La ilusión de la separación

Por Vicente Simón
Vicente Simón

La fragmentación ilusoria

Nuestra mente, tan bien educada para captar las diferencias, ha quedado a resultas de ese entrenamiento, bastante incapacitada para percibir la unidad subyacente a eso que llamamos realidad. Esta unidad sólo puede trocearse de manera virtual. Con otras palabras, la fragmentación es un producto de la mente, no un atributo de la realidad. Pero la transitoria identificación con el cuerpo-mente y la necesidad, también caduca, de representar y defender los intereses de este cuerpo concreto, nos lleva a tomar por esenciales unas diferencias que sólo son parciales, relativas y circunstanciales. Son puntos de vista creados desde la limitada perspectiva asumida por la conciencia que observa a través del cuerpo. Si la conciencia deja de identificarse con el cuerpo-mente, la unidad se manifiesta sin tapujos. Desaparece entonces el espejismo de que este fragmento aparente es más crucial o más importante que aquel otro, porque todas las fracciones percibidas son necesariamente interdependientes y, por tanto, imprescindibles para la existencia del conjunto, es decir, de la unidad o del todo.

Una de las creencias que más contribuye a mantener viva la ilusión de la fragmentación es nuestra experiencia intima y cotidiana de que somos seres autónomos, dotados de una voluntad no demasiado condicionada por circunstancias ajenas a nosotros mismos. Es lo que frecuentemente recibe el nombre de "libre albedrío".

La vivencia de que podemos elegir libremente pertenece al diseño básico del cerebro humano. Es decir, que, en condiciones normales, nos "sentimos" capaces de elegir de una manera que consideramos independiente, autónoma. Estamos "construidos" así y, por tanto, en el nivel de funcionamiento más habitual, no podemos evitar tener esa sensación de libertad ni de actuar en consecuencia. Nuestros cerebros se encuentran diseñados para tomar decisiones y tomar decisiones implica la capacidad de elegir (al menos, la sensación de que podemos elegir, pues sin esa sensación, todo el mecanismo decisorio no tendría sentido alguno). Es nuestra condición humana.
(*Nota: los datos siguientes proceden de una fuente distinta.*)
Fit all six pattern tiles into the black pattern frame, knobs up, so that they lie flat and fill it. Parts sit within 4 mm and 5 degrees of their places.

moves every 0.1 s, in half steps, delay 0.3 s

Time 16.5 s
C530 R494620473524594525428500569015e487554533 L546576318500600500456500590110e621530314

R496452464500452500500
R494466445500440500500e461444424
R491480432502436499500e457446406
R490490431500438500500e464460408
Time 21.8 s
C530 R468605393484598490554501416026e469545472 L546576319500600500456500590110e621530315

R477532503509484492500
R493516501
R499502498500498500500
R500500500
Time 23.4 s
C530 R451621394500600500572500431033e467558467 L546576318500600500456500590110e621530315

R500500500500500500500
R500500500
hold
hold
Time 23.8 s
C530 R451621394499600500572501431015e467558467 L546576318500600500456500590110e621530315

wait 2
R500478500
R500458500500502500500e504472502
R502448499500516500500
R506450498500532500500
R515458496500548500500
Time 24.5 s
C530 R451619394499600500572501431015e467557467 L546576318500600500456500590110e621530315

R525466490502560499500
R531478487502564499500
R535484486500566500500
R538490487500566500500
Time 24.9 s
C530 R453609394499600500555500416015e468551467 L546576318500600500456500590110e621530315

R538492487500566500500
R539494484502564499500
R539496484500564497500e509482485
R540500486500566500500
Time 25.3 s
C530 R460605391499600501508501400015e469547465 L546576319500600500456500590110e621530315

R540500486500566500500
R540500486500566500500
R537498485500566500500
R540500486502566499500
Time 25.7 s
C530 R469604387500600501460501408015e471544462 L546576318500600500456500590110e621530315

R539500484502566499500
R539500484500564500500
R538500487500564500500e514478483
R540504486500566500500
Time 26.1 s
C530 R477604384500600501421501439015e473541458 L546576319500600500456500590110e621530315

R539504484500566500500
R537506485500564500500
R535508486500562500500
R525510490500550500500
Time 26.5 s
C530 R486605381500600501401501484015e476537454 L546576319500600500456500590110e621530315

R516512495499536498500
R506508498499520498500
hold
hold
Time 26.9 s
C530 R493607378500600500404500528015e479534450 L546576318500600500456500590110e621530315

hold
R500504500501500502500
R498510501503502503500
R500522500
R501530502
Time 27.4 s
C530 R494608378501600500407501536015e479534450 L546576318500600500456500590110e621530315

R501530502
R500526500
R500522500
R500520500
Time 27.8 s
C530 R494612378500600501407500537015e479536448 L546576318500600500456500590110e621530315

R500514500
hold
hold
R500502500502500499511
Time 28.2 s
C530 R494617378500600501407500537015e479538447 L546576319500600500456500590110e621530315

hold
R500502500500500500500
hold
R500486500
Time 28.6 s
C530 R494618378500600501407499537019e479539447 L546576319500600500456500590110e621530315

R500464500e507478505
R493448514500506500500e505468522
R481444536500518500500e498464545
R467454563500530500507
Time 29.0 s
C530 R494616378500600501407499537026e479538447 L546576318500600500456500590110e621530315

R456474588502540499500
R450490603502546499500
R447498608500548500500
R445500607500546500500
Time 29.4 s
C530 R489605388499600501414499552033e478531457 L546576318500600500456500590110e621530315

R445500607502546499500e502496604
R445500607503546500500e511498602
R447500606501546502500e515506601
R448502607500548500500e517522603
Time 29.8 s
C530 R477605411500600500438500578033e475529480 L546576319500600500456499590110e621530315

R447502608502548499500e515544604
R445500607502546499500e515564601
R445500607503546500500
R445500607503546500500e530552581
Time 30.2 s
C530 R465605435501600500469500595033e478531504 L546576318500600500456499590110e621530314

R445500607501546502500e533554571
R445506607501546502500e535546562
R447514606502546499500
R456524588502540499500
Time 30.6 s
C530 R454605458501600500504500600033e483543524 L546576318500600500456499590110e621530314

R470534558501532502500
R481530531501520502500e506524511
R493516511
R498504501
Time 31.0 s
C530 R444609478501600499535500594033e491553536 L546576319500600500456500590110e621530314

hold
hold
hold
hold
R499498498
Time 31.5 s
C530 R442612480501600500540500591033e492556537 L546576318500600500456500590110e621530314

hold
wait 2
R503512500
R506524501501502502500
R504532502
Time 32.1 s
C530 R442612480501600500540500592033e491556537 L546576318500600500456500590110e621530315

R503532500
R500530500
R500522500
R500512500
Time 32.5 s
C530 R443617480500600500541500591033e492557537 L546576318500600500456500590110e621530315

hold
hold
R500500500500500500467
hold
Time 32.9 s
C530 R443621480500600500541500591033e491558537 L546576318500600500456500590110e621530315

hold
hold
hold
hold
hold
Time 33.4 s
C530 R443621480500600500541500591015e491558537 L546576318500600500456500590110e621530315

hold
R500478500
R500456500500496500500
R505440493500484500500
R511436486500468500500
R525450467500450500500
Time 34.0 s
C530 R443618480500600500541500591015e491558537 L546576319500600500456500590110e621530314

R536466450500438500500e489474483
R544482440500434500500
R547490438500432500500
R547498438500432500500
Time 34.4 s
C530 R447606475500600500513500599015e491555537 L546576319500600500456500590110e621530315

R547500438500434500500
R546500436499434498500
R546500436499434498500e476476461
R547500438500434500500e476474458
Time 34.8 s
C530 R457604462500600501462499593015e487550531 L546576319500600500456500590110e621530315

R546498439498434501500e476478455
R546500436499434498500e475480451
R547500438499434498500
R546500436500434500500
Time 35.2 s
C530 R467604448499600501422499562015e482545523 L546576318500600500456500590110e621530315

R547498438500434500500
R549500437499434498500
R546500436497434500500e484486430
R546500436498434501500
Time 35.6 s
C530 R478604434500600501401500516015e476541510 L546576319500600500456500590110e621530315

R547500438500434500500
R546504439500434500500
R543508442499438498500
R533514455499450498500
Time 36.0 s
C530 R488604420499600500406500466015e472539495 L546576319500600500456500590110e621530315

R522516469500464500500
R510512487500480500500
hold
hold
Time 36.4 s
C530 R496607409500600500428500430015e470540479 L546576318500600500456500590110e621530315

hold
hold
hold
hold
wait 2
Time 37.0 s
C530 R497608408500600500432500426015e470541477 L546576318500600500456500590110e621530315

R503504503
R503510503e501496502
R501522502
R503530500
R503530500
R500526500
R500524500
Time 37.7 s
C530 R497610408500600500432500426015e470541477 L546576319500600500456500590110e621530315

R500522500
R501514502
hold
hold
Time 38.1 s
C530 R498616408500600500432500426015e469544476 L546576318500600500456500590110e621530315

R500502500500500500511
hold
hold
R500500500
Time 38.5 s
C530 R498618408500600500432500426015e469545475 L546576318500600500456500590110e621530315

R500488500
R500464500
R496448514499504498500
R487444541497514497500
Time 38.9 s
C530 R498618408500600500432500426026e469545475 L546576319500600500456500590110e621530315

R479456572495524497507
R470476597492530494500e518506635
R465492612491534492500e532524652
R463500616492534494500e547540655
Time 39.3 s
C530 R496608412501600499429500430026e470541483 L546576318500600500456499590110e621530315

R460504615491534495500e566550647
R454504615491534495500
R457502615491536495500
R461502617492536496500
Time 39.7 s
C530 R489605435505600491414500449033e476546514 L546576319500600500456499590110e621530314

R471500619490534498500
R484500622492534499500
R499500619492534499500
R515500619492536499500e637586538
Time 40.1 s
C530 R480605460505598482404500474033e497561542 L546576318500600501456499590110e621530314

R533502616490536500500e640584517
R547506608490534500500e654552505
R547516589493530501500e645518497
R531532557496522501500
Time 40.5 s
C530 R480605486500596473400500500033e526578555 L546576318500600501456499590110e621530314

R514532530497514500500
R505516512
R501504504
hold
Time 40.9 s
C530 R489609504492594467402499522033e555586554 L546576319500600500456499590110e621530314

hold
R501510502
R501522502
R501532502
Pero también es cierto que, a partir de un determinado nivel de entendimiento de la realidad, hemos de "comprender " que nuestras decisiones no pueden ser independientes de la trama unitaria de la totalidad (de lo-que-es). Nuestros actuales conocimientos de física son bastante contundentes en ese sentido. Todo es interdependiente y nosotros no vamos a ser la excepción, no podemos serlo. Lo que implica que nuestras decisiones, a pesar de nuestra vivencia en sentido contrario, han de estar forzosamente condicionadas por el entramado inescapable de esa totalidad. Una cosa es que nos sintamos libres, otra que lo seamos.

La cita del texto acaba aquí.